Выбрать главу

Маллармэ и Мэтерлинк почти всегда стоят на грани идеализма и мистицизма, но переступить порог, за которым сияет истинная реальность, они не имеют мужества.

Уж нет ключей от тех дверей, Должны мы ждать, должны мы ждать, Ключи пропали, нет ключей, Должны мы ждать, должны мы ждать, И будем ждать иных мы дней…
Узрим мы солнце из дверей; Но лес те двери сторожит; Вокруг жилища лес горит: На листьях отблеск от лучей, – Там, на пороге, у дверей…

В сущности тема мэтерлинковской лирики всецело исчерпывается этим тихим плачем:

Les clefs des portes sont perdues Il faut attendre, il fact attendre…

Опыт таких символистов, как Мэтерлинк и Маллармэ, это опыт уединенных душ, замкнутых в круге идеалистических созерцаний.
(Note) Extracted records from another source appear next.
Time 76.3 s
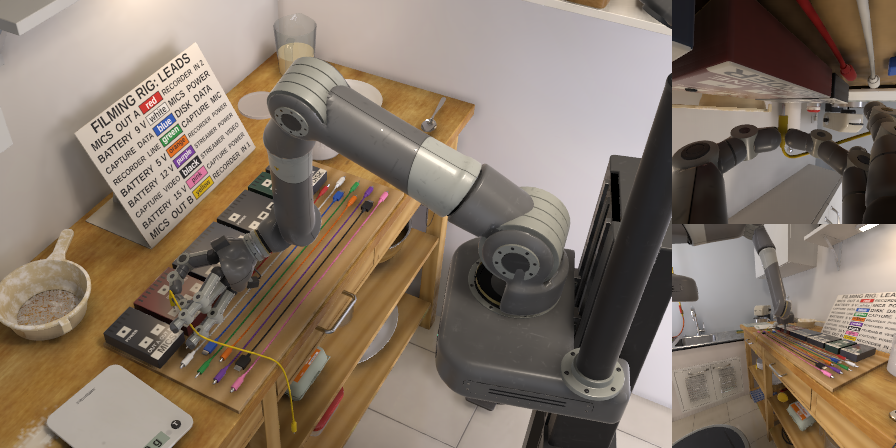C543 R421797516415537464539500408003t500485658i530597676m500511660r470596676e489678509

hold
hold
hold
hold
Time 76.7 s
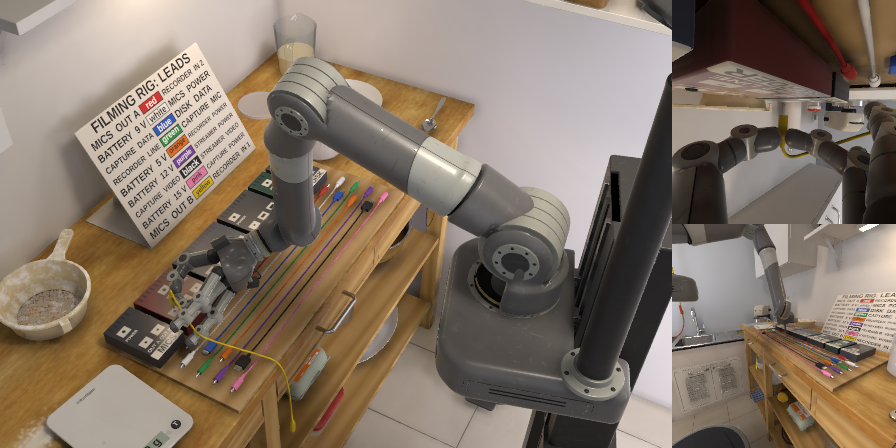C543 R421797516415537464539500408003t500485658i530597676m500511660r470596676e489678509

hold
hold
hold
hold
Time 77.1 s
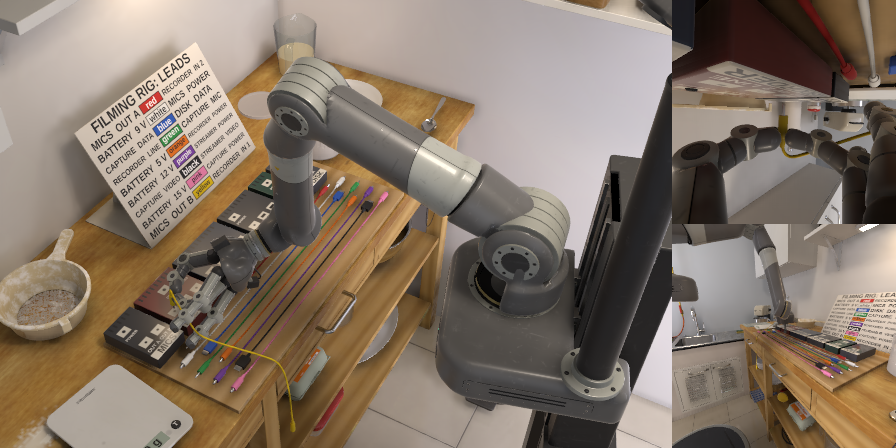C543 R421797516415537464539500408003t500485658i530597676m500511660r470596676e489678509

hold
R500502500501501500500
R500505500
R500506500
Иной опыт был у Вл. Соловьева. Он имел право сказать:

Владычица земли, небес и моря! Ты мне слышна сквозь этот мрачный стон…

И тот же голос и то же видение преследовало Тютчева.
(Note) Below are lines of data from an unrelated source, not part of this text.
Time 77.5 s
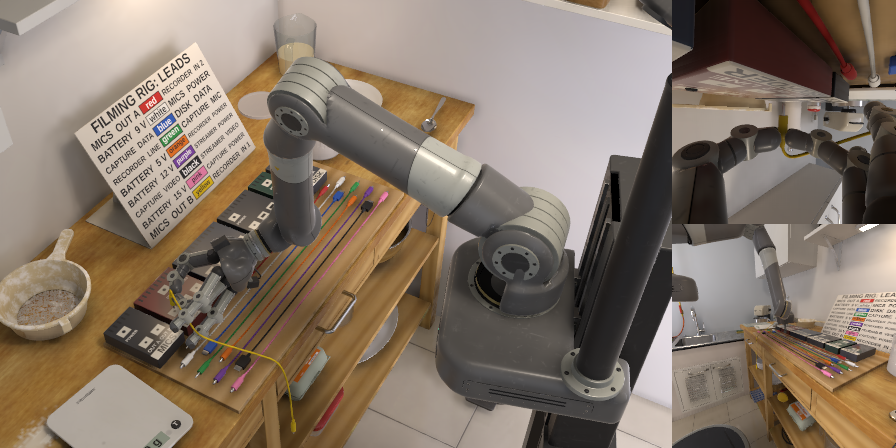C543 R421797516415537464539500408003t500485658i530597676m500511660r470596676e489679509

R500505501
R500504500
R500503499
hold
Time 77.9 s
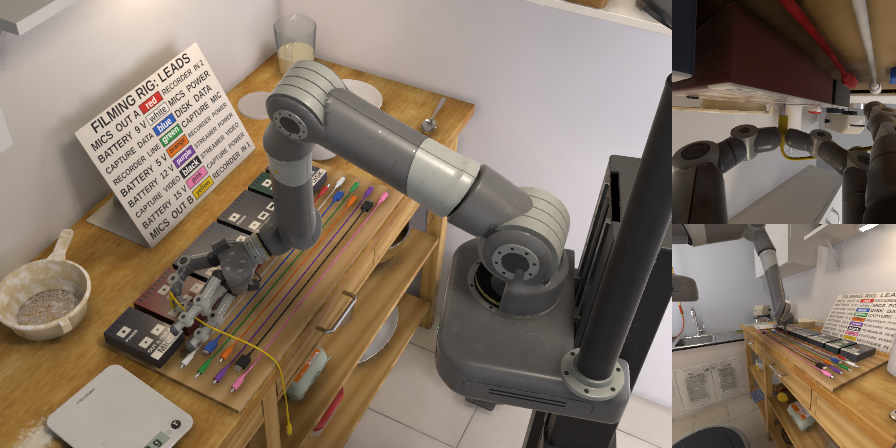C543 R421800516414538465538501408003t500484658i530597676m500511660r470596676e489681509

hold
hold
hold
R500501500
Кто ты? Откуда? Как решить, Небесный ты или земной? Воздушный житель, может быть, Но с страстной женскою душой.

Пред нами два пути: от «Divagations» Маллармэ к «инструментовке» Рэнэ Гиля и «современностям» и «повседневностям» стихотворцев-экспериментаторов или иной путь – от Вл. Соловьева и Тютчева к исканиям нового не «декадентского» опыта. После опыта таких высоких поэтов-декадентов, как Поль Верлэн и Федор Сологуб, современные декадентские эксперименты нередко кажутся жалкими ребяческими забавами, достойными разве героя романа Гюисманса «А rebours».

В противоположность беспринципному декадентству мы видим идейные искания на тех путях, по которым шел Вл. Соловьев и ранее Шеллинг. Великий философ, завершивший религиозно-философским синтезом системы критицизма и идеализма, в своем учении об эволюции древних богов говорит: «их нельзя рассматривать как существа, созданные только поэзией; такое чисто поэтическое значение может иметь лишь конец этого процесса, а не начало его. Эти образы преображаются в поэзию, но они возникают не благодаря поэзии: сама поэзия возникает впервые из них и в них».
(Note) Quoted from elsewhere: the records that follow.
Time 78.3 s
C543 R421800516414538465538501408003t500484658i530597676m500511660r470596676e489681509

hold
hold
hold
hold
Теория мифотворчества, предложенная Вячеславом Ивановым, является непосредственным продолжением и развитием взглядов на искусство и религию Шеллинга. Естественно, что принцип мифотворчества определил собою кризис символизма. Если мы станем искать в идеалистическом символизме идейное содержание, то таким содержанием придется признать так называемое декадентство, т.-е. «крайний индивидуализм». Но подлинные лирики выходят из круга уединенного индивидуального опыта. Подлинные декаденты, которые испили до дна горькую чашу ницшеанства и бодлэрианства, одиноки. Те же, которые мнят себя представителями современного декадентства и ведут компанию против принципа универсализма, являются жалкими эпигонами идейного движения, когда-то богатого глубоким содержанием и творческой мудростью.

Но что значит исход из уединенного декадентского опыта? Утверждение, что подлинные лирики вышли из круга уединенного индивидуального опыта означает, что опыт этих лириков связан таинственными узами с сущностью мира. В нем, в этом опыте, уже не торжествует принцип «не человек мера вещей, а мгновение», а торжествует иной принцип, принцип утверждения личности в мировом целом.

Кризис индивидуализма не в том, что современность забыла заветы Ницше, Бодлэра и Эдгара По, а в том, что раскрыла новый путь, более прямой, чем раньше, для утверждения этих заветов. Великие индивидуалисты XIX в. не сознавали, что подлинная реализация их воли к утверждению личности возможна лишь при утверждении принципа универсализма. Вот почему путь новой лирики со стороны ее внутреннего содержания предуготован философией или вернее пророческими прозрениями Владимира Соловьева и Шеллинга. При свете этих пророчеств становится очевидной та глубокая пропасть, которая, разделяет наших современных поэтов. И если некоторые из наших новых лириков, причастных этим откровениям, цепляются за истлевшие древки декадентских знамен, то это свидетельствует лишь о том, как страшно поэту сознательно переступить грань индивидуализма, если даже ткань души его уже изменилась.

Ложный декадентский индивидуализм полагает сущность утверждения личности в утверждении отдельных мгновений, разорванных и случайных. И вот признание поэта:

Я только миг люблю, и удаляюсь прочь. Со мной был яркий день, за мной клубится ночь.